I just double checked and there's definitely a continuity error when he uses the hair drier on the statuette. Long shot - head flies off. Close-up - head is back on again.

MojoJojo

Quote from: Stigdu on June 29, 2022, 09:27:45 PMI just double checked and there's definitely a continuity error when he uses the hair drier on the statuette. Long shot - head flies off. Close-up - head is back on again.

Nah, I thin  Utter Shit's screen shots explain it - the torso looks like a head, and the waist is noticeably wider than the neck. You'll need to provide screen shots to convince me.

Stigdu

Quote from: MojoJojo on June 30, 2022, 10:51:11 AMNah, I thin  Utter Shit's screen shots explain it - the torso looks like a head, and the waist is noticeably wider than the neck. You'll need to provide screen shots to convince me.

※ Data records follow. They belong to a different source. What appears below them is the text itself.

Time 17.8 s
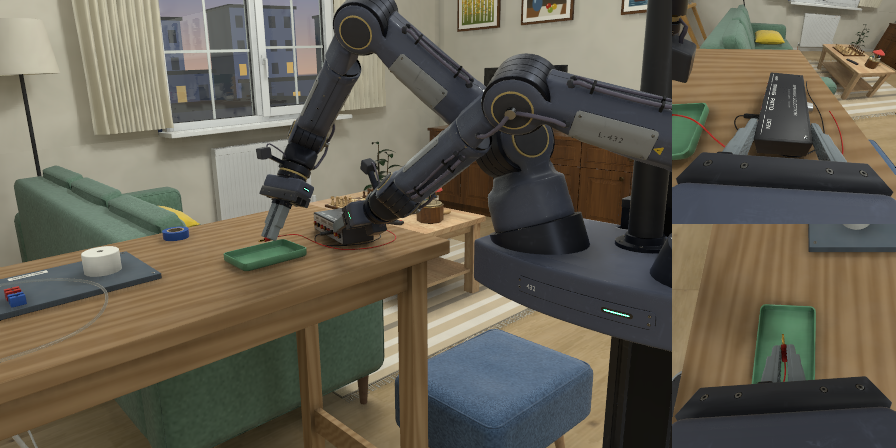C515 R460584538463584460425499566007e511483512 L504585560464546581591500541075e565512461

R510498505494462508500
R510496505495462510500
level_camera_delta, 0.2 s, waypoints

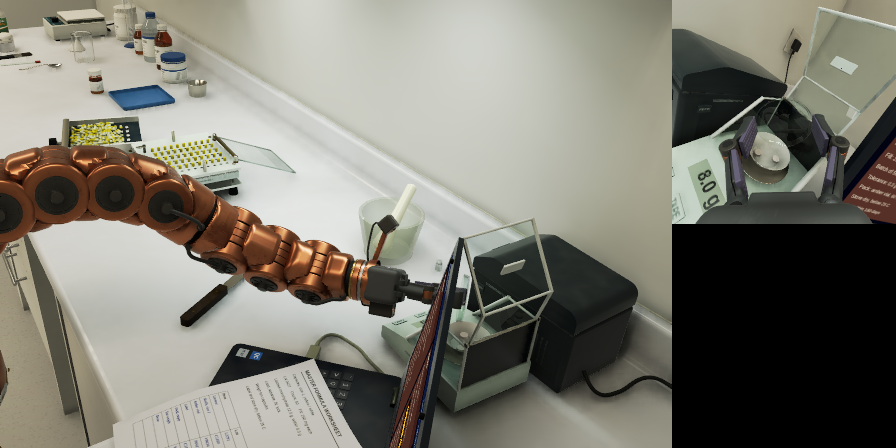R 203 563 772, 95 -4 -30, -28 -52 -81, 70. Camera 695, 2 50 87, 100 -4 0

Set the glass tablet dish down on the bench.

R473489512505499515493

Do you know what? I think you're right! That torso does look like a head. Carry on...

Replies From View


Replies From View

The hairdryer wouldn't blow the head so fiercely.  I can tell when something has been tugged by a wire, you cunts.

Armed Traffic Warden

Yeah. Contains enjoyable moments but it's overall unsatisfying. I feel his family added a wholly unnecessary and distracting dimension to his character that was at odds with the farce playing out.
  Maybe they could have made the relationships much more rocky and last-chancy to heighten the tension as it went on? I feel that may have been the intent but I didn't really sense it in a tangible way. The performances in those segments were too straight and didn't carry a threat.
  It also sets us up to want him to stop being a fuck up so he can be a good father but then the last scene shits over that so I don't really know how I'm supposed to feel about any of it. Is he the villain of the piece? I'm sure many students will study that very question in GCSE English in a years time.

  TL/DR
I'd have left the family side story out or made more effort to make it work.